Ireland and the UK delivered a “good performance” recording underlying volume growth in agronomy services and crop inputs of 14.4% in the period. In particular, this performance was supported by seasonal timing and volume contribution from the Bunn fertiliser business which it acquired last year.

Continental Europe delivered a “satisfactory performance”, with underying volume growth in agronomy services and crop inputs (excluding crop marketing volumes) of 11.9%. Operating conditions “continue to be challenging” due to poor crop establishment in respect of winter oil seeds resulting in cautious on-farm sentiment.

Origin stated: “The performance achieved in the first quarter of the year represents a positive start to the financial year for the group, supported by steadily improving sentiment on-farm.

“The autumn and winter cropping profile in our Ireland/UK and Continental European geographies provides a good foundation for the seasonally more important second half of the year.
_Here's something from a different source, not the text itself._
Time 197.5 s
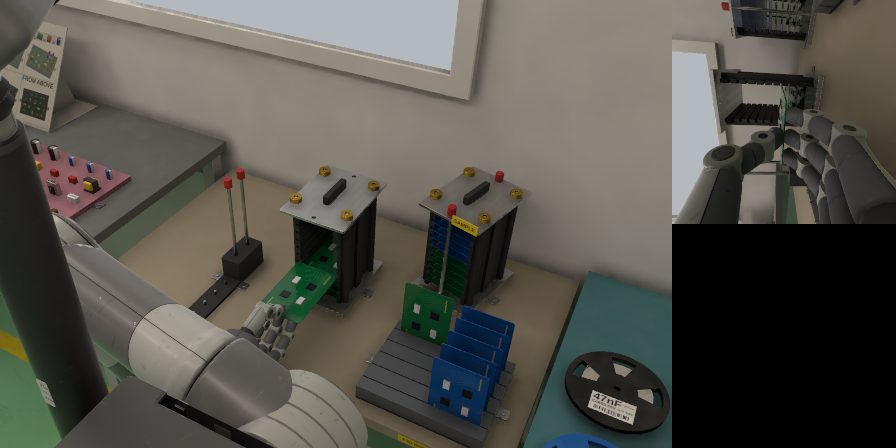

The Group’s newly acquired operations in Latin America will result in additional contribution in the first half of the Origin year, with solid progress on plantings providing an encouraging start to the year.”

The FTSE 100 has bounced back 0.4% to 6,985.2pts so far this morning.

Early risers include Ocado (OCDO), up 1.6% to 761.6p, Tesco (TSCO), up 1.2% to 203.6p, PayPoint (PAY), up 1% to 780p and WH Smith (SMWH), up 1% to 1,958p.

Fallers include Devro (DVO), down 3.8% to 168p, AG Barr (BAG), down 1.5% to 782p and Majestic Wine (WINE), down 1.4% to 317.5p.

Yesterday in the City

The FTSE 100 undid the progress it made on Wednesday, but dropping back 1.3% back to 6,960.3pts.

One of the consumer sector’s major losers was Majestic Wine (WINE), which plunged 14% to 322p after revealing it slumped to a first half loss amid weak performance in its UK retail operations.

A number of FTSE 100 consumer names were also heavily in the red, led by Imperial Tobacco (MB), which fell back 4.6% to 2,456.5p. Also falling were Tesco (TSCO), down 1.5% to 201.3p and Sainsbury’s (SBRY), down 1.4% to 307.6p.

Other fallers included FeverTree (FEVR), down 3.7% to 2,519p, Nichols (NICL), down 3.2% to 1,430p, PZ Cussons (PZC), down 2.5% to 238p, Tate & Lyle (TATE), down 2% to 706.4p and B&M European Value Retail (BME), down 1.9% to 345.3p.

Risers were few and far between, but included Just Eat (JE), up 3.9% to 596.8p, McBride (MCB), up 1.8% to 127.5p and SSP Group (SSPG), which recovered 2.4% from its double-digit fall on Tuesday after the departure of its CEO to 642.7p.